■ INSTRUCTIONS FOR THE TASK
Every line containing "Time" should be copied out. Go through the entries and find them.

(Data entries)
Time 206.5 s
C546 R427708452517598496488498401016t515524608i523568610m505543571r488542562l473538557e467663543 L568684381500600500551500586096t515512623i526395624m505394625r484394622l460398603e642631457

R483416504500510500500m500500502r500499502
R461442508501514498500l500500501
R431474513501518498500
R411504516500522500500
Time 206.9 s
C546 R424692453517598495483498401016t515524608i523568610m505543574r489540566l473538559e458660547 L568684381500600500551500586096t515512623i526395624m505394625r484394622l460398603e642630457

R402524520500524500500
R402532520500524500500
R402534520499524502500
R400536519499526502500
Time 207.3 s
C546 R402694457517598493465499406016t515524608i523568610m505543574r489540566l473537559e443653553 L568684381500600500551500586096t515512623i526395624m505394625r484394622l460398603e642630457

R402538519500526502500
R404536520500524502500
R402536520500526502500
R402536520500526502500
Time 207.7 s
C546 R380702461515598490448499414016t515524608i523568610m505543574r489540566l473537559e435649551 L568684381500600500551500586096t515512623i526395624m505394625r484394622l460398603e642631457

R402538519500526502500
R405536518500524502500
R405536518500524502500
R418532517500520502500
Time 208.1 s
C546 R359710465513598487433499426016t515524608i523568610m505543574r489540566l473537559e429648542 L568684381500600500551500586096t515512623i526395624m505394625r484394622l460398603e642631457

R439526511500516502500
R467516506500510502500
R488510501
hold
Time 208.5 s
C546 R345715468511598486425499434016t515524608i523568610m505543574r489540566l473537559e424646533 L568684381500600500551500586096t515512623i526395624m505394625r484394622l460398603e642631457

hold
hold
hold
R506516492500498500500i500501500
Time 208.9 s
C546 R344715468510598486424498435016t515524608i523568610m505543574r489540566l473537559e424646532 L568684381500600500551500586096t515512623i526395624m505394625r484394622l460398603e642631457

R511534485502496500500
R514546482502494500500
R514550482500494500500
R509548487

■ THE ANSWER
Time 206.5 s
Time 206.9 s
Time 207.3 s
Time 207.7 s
Time 208.1 s
Time 208.5 s
Time 208.9 s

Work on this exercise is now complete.